5. Par ailleurs, l’article 3-3 de l’avenant conclu le 20 juin 2022 stipule que : « à défaut de réalisation des travaux pour une quelconque raison indépendante de leur volonté, ou en cas de reprise d’activité de soins médicaux et de réadaptation sur le pavillon des Jardins de Belleville, les relations entre les parties seront établies selon les mêmes modalités juridiques et financières que celles existant antérieurement à la conclusion du présent avenant. Ces modalités pourront être révisées et actualisées sur accord conjoint des parties ». L’article 6 de ce même avenant prévoit qu’il « reste en vigueur jusqu’à reprise éventuelle d’activité ou transfert de la maison d’accueil spécialisé sur le site ».

6. Bien que l’article 3-3 de l’avenant conclu en 2022 évoque l’absence de réalisation de travaux comme une possibilité alternative à la reprise de l’activité médicale antérieurement menée sur le site, il résulte de l’article 6 de cet avenant et des stipulations de la convention conclue en 2001, que les parties n’ont pas envisagé les modalités ou conséquences de la rupture de leurs relations contractuelles pour un motif extérieur à une faute commise par l’une d’entre elle.

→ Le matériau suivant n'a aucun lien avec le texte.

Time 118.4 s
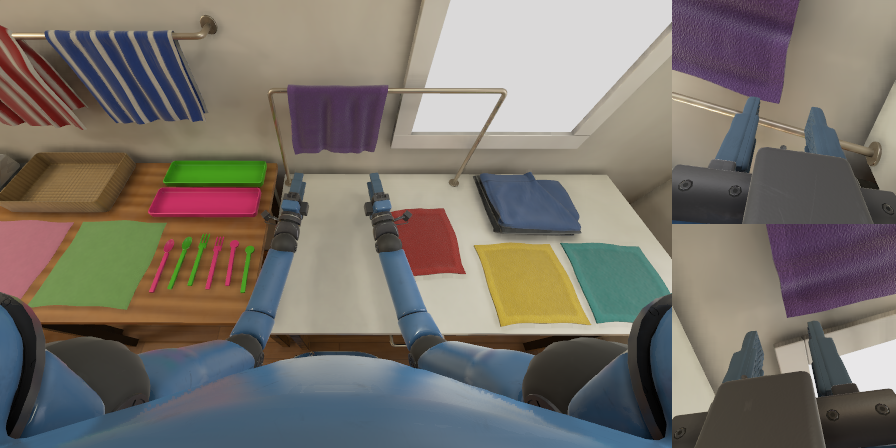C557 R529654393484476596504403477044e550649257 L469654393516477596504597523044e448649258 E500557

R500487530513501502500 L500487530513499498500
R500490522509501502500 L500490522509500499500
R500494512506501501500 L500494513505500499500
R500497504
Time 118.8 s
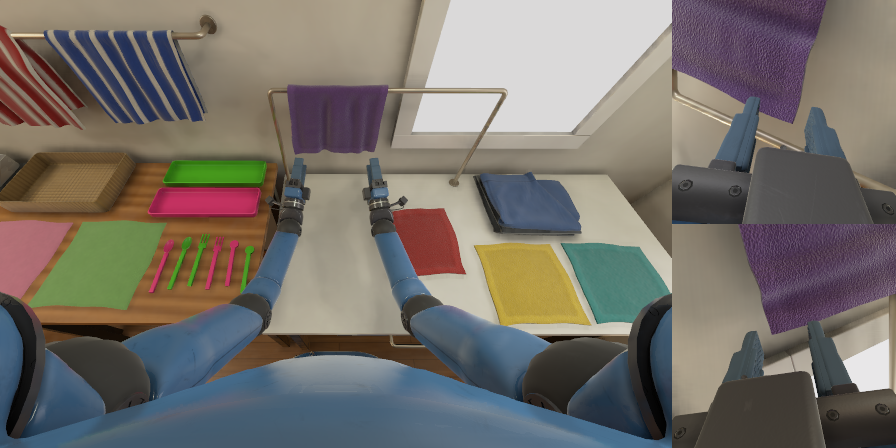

7. Toutefois, alors que l’article L. 6 du code de la commande publique et l’article L. 2195 du même code prévoient la possibilité pour le cocontractant de résilier un marché pour un motif d’intérêt général, il résulte de l’instruction que la réorganisation du service public du soin, décidée par l’agence régionale de santé, ôtant au centre hospitalier sa compétence médico-sociale au profit de sa seule compétence sanitaire et conduisant à une impossibilité pour ledit centre de prendre en charge les activités antérieurement exercées conjointement avec la société requérante, constitue un motif d’intérêt général justifiant la résiliation des relations contractuelles entre les parties.

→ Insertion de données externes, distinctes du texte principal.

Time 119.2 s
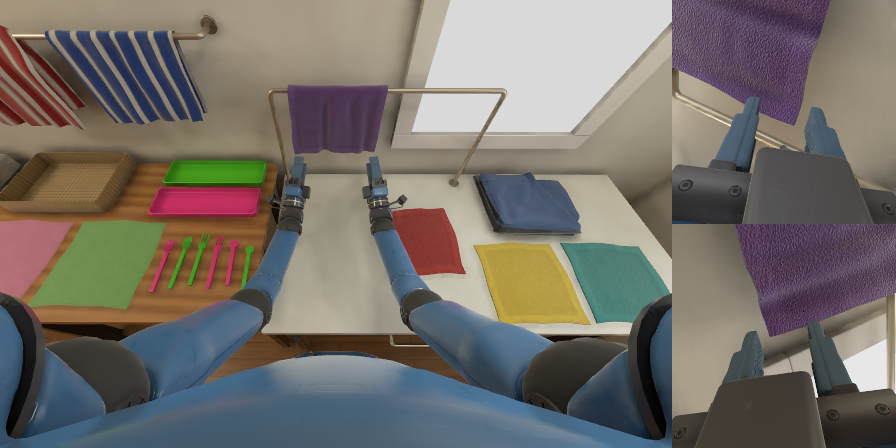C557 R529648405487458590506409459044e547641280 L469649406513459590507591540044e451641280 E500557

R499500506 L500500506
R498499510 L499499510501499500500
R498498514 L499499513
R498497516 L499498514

8. Dans ces conditions, alors qu’aucune stipulation contractuelle ne régit les modalités d’une résiliation pour motif d’intérêt général, quand bien même l’article 3-3 de l’avenant conclu le 20 juin 2022 serait appliqué, il n’y aurait pas lieu de se référer aux dispositions de l’article XI de la convention conclue en 2001 qui impose le respect d’un délai de préavis d’un an puisque celui-ci ne trouve à s’appliquer que dans le cas d’une rupture pour faute du cocontractant.

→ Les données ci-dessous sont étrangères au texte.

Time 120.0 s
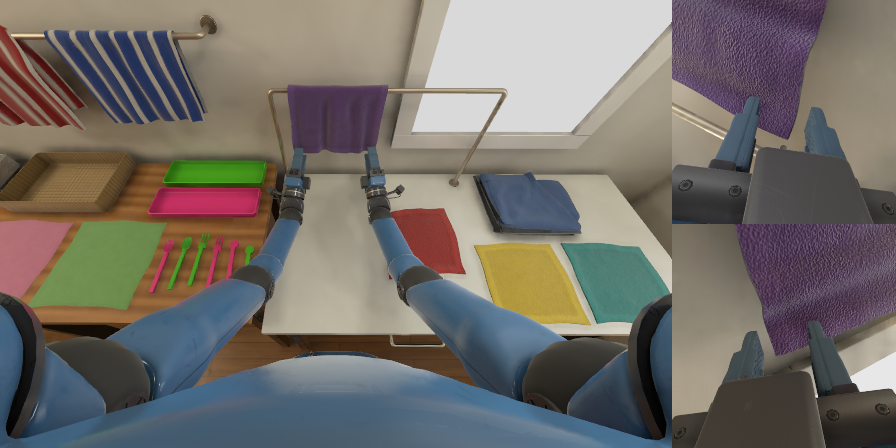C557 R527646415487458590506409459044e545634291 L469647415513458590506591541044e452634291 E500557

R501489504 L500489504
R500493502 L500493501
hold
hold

9. En tout état de cause, à supposer qu’un tel préavis puisse être exigé en vertu de la combinaison des stipulations contractuelles ci-dessus visées, la société Les Jardins de Belleville n’est pas fondée à se prévaloir du paiement d’un loyer annuel de 432 000 euros. En effet, il résulte des stipulations financières convenues entre les parties à l’article VII de la convention de 2001 que le centre hospitalier versait des acomptes mensuels, comprenant, d’une part, la rétrocession de la dotation globale de financement encaissée par ce dernier pour le compte de la société et d’autre part, d’un budget alloué pour les frais de fonctionnement. Or, si ces acomptes étaient versés sur la base d’une prévision d’activité, les sommes finalement versées par le centre hospitalier étaient ensuite définies en fonction des frais d’hébergement réellement supportés par la société Les jardins de Belleville sans qu’il ne soit prévu une obligation de versement d’un minimum forfaitaire.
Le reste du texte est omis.